Theory) ont permis de tester plus empiriquement la non conscience du raisonnement. Elles

vont la considérer comme cette aptitude cognitive qui conduit le processus de traitement de l’information lorsque simultanément l’attention est dirigée vers une autre tâche (Dijksterhuis et van Olden 2006 ; Waroquier et al. 2010). Pour créer cette période d’incubation inconsciente, Dijksterhuis (2004) incitait (pour les distraire) les sujets au cours d’expérience à effectuer une autre tâche qui exigeait des efforts cognitifs juste après leur avoir présenté un ensemble d’items sur la tâche principale. A la fin de la tâche distrayante, il était demandé aux sujets de résoudre immédiatement la tâche principale de l’expérience. Le principe étant que si cette tâche distrayante n’existait pas, les sujets auraient pu s’engager dans des analyses conscientes. Dijksterhuis (2004) constate alors des performances décisionnelles excellentes après cette période de distraction comparativement à des acteurs qui délibérément devaient cogiter sur la même tâche principale de l’expérience. Selon Waroquier et al. (2010), le bon jugement et apparemment le définitif, advient très rapidement dès le premier contact avec la tâche. Ils rejoignent donc la définition du jugement non-conscient que nous avons présentée au début de cette section et qui le décrit comme la connaissance immédiate qu’on a de quelque chose sans procéder à une logique de raisonnement conscient.

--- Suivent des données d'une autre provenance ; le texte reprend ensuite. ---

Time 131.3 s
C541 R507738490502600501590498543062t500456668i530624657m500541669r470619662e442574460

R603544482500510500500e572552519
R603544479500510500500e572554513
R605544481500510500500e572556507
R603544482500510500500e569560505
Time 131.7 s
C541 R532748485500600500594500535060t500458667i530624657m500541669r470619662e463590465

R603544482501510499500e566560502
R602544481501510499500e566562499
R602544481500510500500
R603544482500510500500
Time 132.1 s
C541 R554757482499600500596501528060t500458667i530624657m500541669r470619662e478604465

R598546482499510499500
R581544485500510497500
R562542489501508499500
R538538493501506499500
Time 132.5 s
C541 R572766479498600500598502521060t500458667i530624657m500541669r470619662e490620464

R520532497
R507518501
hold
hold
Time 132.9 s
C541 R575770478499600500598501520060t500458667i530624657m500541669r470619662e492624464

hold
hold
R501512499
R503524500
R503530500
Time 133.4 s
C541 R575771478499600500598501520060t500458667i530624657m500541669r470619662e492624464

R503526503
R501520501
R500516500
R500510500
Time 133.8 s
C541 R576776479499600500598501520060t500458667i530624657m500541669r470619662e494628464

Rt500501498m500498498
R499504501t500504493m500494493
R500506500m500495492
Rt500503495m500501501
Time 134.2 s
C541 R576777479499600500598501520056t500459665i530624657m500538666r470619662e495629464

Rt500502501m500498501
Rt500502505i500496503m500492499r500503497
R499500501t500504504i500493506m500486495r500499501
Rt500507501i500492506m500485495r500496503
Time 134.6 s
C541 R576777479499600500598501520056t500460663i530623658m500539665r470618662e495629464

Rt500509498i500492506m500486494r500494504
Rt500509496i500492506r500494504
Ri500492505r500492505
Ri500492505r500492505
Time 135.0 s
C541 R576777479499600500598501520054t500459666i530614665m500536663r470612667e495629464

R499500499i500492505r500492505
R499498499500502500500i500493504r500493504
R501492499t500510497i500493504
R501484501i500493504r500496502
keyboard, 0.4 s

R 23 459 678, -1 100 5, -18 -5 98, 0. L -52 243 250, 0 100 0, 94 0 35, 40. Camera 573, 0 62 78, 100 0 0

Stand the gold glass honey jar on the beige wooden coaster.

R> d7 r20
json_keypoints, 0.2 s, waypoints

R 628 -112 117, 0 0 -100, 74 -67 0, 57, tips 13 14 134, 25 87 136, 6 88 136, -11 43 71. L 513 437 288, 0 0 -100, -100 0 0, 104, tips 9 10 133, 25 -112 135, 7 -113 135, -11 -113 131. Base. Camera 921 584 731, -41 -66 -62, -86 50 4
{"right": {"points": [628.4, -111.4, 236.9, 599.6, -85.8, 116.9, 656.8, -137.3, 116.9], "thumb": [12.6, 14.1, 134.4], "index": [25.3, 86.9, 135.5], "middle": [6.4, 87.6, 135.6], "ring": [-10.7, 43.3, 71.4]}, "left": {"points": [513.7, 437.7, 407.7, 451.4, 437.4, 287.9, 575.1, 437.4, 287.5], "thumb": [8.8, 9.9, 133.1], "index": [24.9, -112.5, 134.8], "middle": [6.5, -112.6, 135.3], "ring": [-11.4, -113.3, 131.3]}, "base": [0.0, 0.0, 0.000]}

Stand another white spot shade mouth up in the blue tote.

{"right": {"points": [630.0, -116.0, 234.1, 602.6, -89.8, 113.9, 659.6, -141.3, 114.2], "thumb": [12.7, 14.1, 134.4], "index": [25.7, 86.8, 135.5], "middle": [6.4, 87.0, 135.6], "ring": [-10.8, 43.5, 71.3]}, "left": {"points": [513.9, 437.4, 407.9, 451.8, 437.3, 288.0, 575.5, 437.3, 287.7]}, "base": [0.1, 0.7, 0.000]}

L’impossible description du processus intuitif est aussi un effet du langage qui est une arme à double tranchant : elle facilite peut-être la description de certains actes, mais en empêche d’autres. La pensée consciente fausse la pondération des items dans un processus d’évaluation des différentes alternatives à une tâche et la verbalisation de la pensée accentue ce biais (Dijksterhuis 2004 ; Dijksterhuis et van Olden 2006). Les mots ne sont que des filtres pour exprimer nos ressentis qui existent eux-mêmes à un niveau d’abstraction plus élevé dans la cognition. L’utilisation des images ou métaphores en substitution aux termes précis est donc une alternative pour provoquer une décision intuitive humaine dans certains cas. Ferreira et al. (2006) ont procédé à une expérience pour vérifier le caractère conscient de la composante rationnelle et la non-conscience de l’intuition. La finalité de leur manipulation était qu’en fonction des buts assignés intentionnellement à la tâche, le processus rationnel va être de plus en plus stimulé alors que le processus intuitif va demeurer inchangé. Si on incite les acteurs à répondre de façon plus rationnelle avec des instructions dans ce sens, cela va impacter la composante rationnelle de la cognition tandis que l’incitation par des instructions intuitives ne va pas influencer la performance intuitive (puisqu’il ne le contrôle pas). Les résultats montrent réellement une invariance dans la qualité de la décision intuitive. Ce qui confirme son caractère non-conscient et non descriptible. Il est spontané et l’acteur ne peut agir sur son contenu. Le jugement rationnel est par contre apparu sensible aux incitations à utiliser ce mode cognitif. Plus on fournissait aux acteurs des instructions en ce sens plus ils raisonnaient rationnellement. On ne peut donc pas inciter un acteur à devenir intuitif. Ceci confirme la nature expérientielle de ce mode de raisonnement.